Republican officials say the announcement - the latest chapter in a shakeup of President Bush's team - could come as early as Wednesday.
The Washington Post quotes sources familiar with the negotiations as saying that Snow decided to accept the offer after top officials assured him that he would be an active participant in administration policy debates as well as a spokesman.
Snow would be replacing Scott McClellan, who is stepping down in a White House makeover intended to re-energize Bush's presidency, bring in new faces and lift the president's record-low approval ratings. McClellan has served as President Bush's chief spokesman — the most prominent public figure in the White House after Mr. Bush — for nearly three years.
Snow, a Fox News commentator, has written and spoken frequently about the current president — although not always in a complimentary way.
The Center for American Progress, a liberal think tank, circulated unflattering observations by Snow about Bush.
"His (Bush's) wavering conservatism has become an active concern among Republicans, who wish he would stop cowering under the bed and start fighting back against the likes of Harry Reid, Nancy Pelosi and Joe Wilson," Snow wrote last November after Republicans failed to win the governor's race in Virginia. "The newly passive George Bush has become something of an embarrassment."
Last month, Snow wrote that President Bush and the Republican Congress have "lost control of the federal budget and cannot resist the temptation to stop raiding the public fisc. (treasury)"
Snow, in an Associated Press interview on Tuesday, said: "It's public record.

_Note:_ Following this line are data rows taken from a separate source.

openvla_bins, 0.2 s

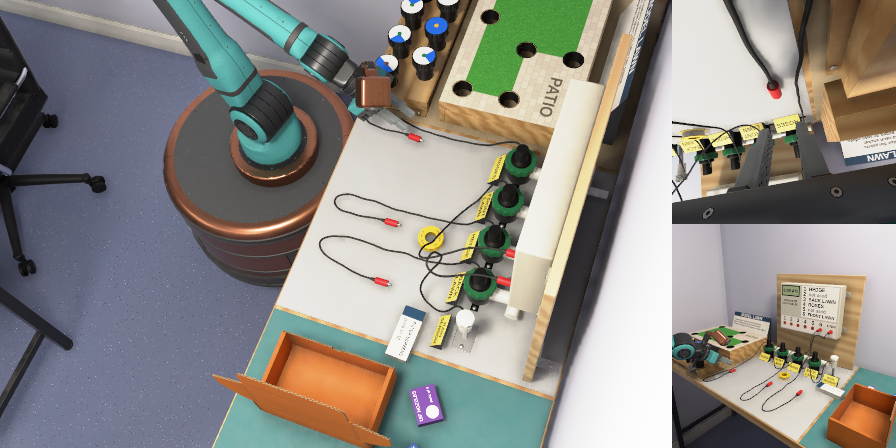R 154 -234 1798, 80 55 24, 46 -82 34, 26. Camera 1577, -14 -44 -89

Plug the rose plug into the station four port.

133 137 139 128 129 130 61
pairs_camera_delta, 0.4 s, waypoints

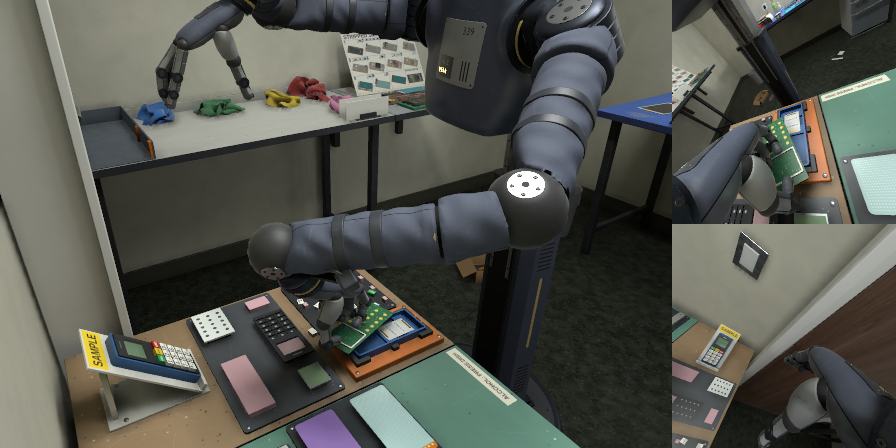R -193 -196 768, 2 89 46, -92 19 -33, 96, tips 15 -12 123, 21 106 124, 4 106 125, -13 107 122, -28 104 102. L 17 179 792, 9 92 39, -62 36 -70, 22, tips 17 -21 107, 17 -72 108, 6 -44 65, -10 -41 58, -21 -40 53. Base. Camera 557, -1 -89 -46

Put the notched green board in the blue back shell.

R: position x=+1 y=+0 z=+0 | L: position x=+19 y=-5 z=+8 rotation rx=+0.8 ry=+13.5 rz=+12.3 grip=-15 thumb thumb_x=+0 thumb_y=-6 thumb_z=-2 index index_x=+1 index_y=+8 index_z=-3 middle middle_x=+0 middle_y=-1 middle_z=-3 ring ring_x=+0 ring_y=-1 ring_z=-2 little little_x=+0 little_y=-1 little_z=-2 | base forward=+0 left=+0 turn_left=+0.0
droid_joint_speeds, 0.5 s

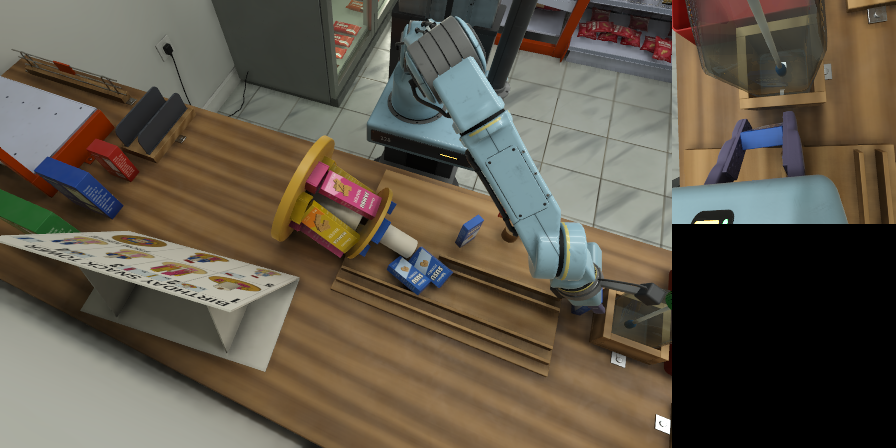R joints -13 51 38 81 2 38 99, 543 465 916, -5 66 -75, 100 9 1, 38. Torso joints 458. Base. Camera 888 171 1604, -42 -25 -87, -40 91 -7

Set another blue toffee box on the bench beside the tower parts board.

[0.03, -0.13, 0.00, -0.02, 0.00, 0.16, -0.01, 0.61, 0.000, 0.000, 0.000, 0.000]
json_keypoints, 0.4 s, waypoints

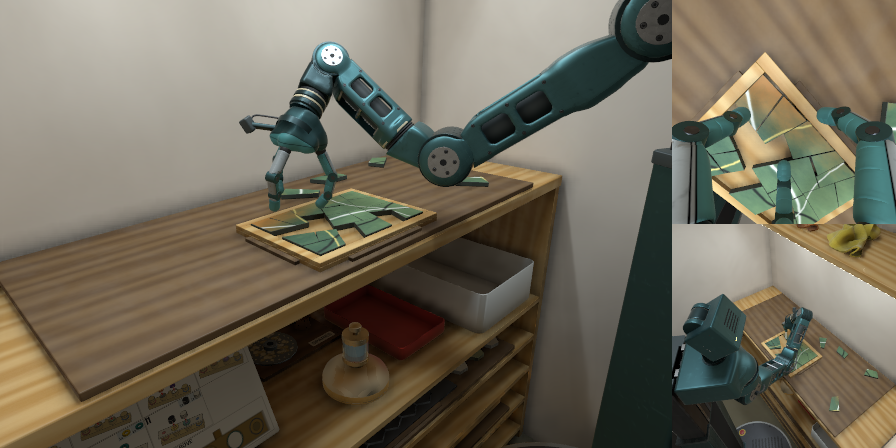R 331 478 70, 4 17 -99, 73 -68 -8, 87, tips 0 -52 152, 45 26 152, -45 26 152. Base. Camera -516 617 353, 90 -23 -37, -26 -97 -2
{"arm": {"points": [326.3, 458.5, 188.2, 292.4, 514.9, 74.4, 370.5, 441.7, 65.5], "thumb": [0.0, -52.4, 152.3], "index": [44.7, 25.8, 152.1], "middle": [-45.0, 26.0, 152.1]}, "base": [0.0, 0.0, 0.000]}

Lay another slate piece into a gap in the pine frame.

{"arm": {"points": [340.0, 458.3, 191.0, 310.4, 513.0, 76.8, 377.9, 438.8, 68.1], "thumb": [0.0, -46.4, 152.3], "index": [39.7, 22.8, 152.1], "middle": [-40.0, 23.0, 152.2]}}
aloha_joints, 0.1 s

I've written some critical stuff. When you're a columnist, you're going to criticize and you're going to praise."
He declined to say whether he had been offered the White House job. Republicans close to the White House said the press secretary's job had been offered to Snow and that he has accepted. They spoke on condition of anonymity.
One factor in the timing of Snow's decision is said to be a battle last year with cancer, involving six months of chemotherapy. He had a CAT scan last week and is said to have delayed a decision on the White House job until he had a chance to consult with his doctors.

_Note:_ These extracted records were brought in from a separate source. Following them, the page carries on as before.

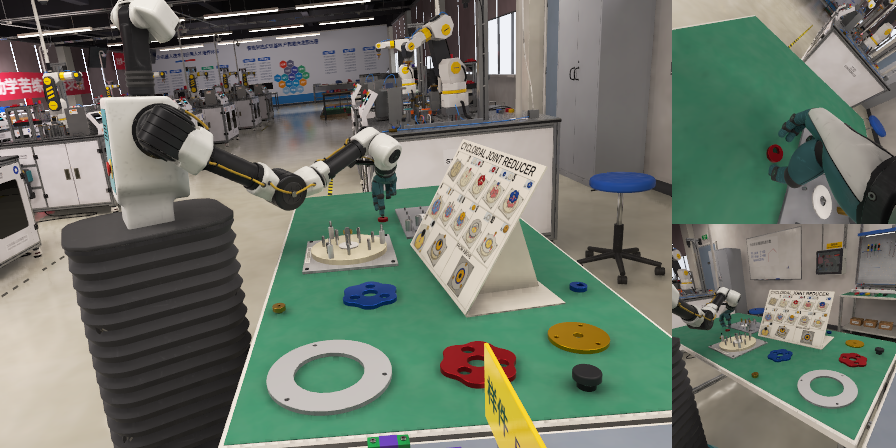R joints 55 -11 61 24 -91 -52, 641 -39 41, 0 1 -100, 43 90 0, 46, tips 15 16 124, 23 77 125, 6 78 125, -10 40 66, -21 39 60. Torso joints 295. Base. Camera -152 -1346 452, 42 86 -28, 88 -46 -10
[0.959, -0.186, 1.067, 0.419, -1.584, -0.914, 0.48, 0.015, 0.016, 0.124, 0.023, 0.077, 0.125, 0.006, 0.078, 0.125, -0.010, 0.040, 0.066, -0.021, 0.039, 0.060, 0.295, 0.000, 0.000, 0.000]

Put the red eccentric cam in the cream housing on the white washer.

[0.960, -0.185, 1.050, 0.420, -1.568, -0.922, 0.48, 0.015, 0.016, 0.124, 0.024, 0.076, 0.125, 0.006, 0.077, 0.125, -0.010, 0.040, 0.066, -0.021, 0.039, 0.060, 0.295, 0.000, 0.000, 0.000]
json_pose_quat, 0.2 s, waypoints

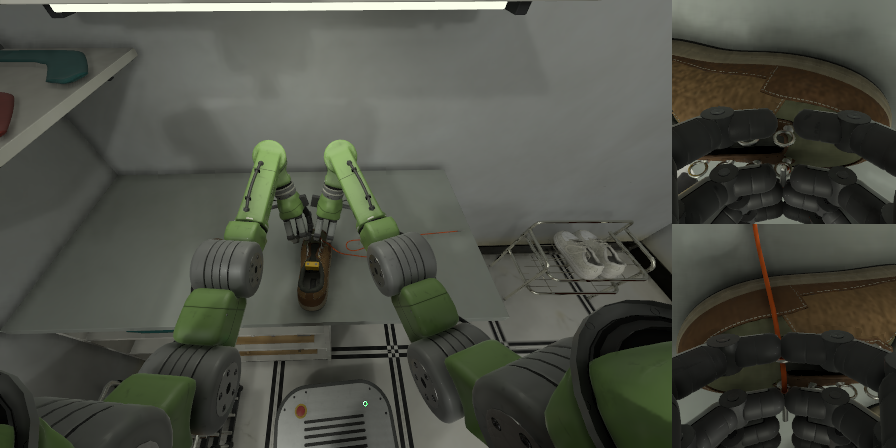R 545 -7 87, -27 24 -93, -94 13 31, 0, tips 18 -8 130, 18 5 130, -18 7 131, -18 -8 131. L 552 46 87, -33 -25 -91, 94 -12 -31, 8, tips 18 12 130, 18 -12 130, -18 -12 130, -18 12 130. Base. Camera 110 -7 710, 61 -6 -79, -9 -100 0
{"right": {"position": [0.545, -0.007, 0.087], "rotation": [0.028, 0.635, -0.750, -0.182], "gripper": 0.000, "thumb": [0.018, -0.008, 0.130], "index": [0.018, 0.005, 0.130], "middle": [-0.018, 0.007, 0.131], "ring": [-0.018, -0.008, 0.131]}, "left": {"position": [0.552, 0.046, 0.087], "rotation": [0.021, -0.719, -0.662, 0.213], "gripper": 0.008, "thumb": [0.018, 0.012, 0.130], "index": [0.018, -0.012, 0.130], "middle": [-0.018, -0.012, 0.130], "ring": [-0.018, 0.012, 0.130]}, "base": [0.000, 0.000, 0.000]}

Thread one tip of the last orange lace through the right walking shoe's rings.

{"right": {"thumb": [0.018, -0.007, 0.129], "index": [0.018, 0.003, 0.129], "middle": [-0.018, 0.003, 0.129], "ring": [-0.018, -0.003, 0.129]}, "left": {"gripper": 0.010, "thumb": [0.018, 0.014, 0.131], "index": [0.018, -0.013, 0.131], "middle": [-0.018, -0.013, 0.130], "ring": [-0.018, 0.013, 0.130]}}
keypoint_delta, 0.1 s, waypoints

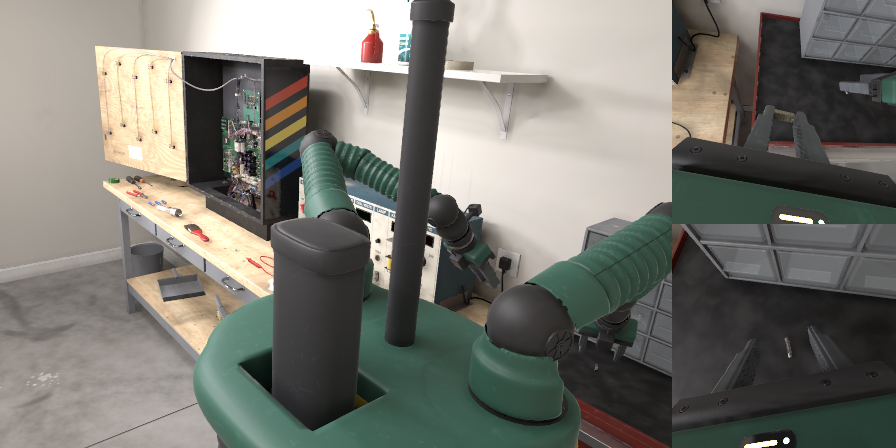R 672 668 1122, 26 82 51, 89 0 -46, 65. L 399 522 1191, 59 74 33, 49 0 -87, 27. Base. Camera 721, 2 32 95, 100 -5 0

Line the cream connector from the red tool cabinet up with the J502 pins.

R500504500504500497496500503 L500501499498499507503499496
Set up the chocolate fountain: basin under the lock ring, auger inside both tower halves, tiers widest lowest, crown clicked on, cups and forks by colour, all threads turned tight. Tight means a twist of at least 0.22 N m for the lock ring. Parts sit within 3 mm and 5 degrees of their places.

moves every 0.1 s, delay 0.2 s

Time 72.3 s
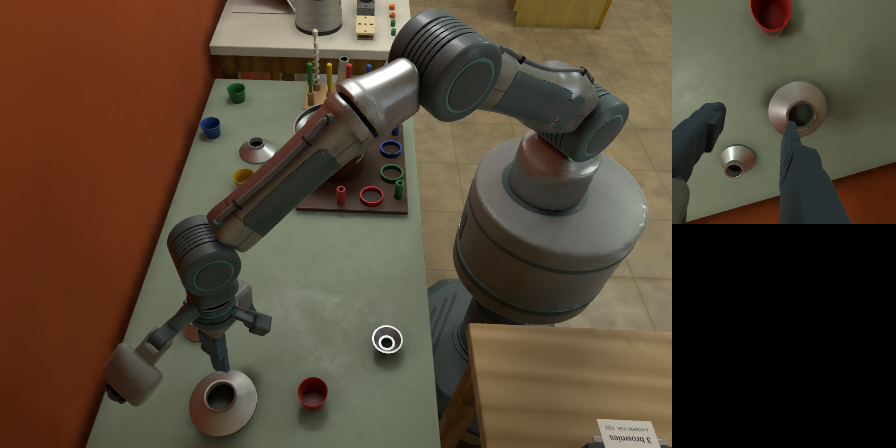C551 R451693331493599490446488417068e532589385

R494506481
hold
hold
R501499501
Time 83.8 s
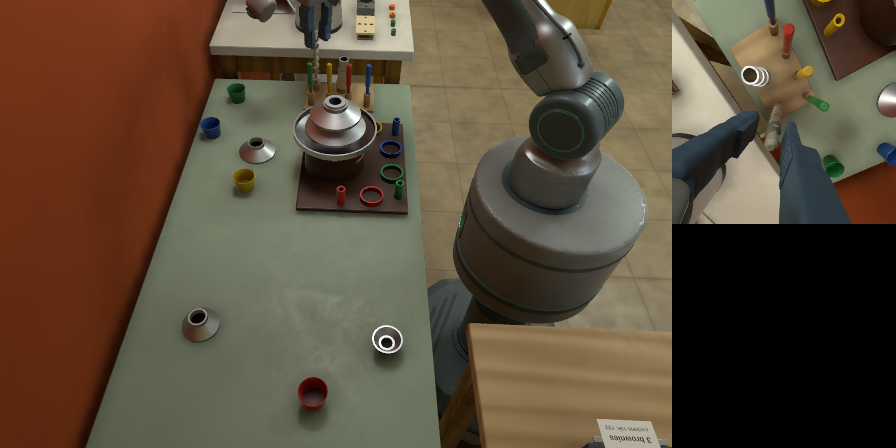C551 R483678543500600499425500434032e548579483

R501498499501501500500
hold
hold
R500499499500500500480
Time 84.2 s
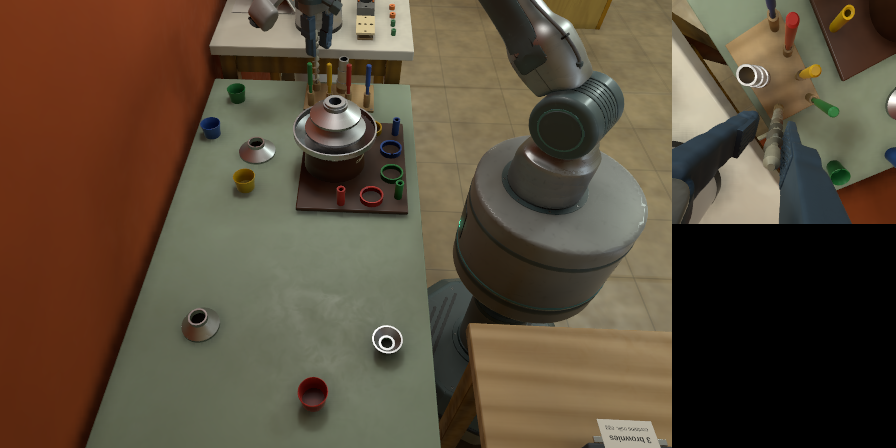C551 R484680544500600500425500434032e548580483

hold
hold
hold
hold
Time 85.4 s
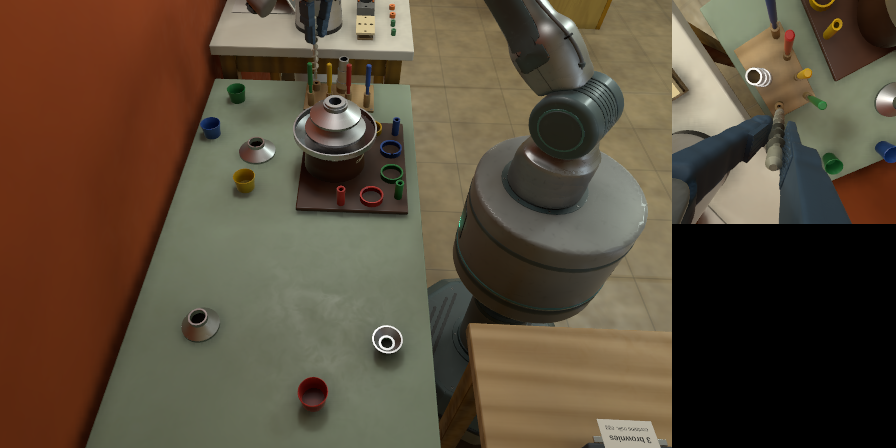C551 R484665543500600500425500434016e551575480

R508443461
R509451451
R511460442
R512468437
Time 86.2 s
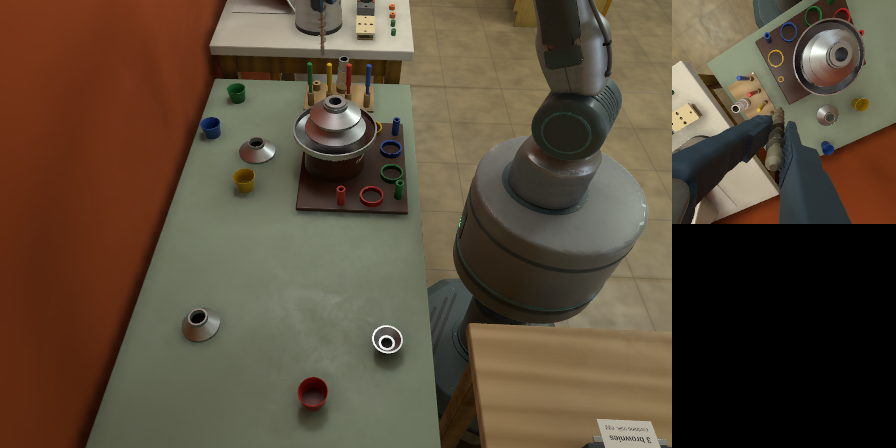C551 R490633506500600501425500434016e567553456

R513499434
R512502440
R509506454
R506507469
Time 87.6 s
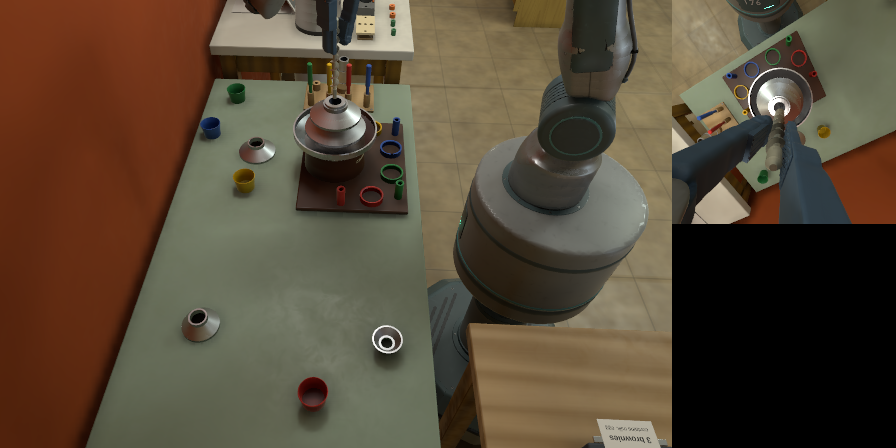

Snow is the host of the "Tony Snow Show" on Fox News Radio and "Weekend Live with Tony Snow" on the Fox News Channel. He served in the administration of President George H.W. Bush, as White House speechwriting director, and later on as a deputy assistant to the president for media affairs.
Brit Hume, Fox's Washington managing editor, told the Washington Post that he was "a little surprised" that Snow would forgo a leave a brand new radio show to take on one of Washington's most demanding jobs.
"I think he's excited by the idea of being on the inside," Hume told the Washington Post. "He believes he will be at the table when decisions are made. For someone of his bent, that's too good to pass up."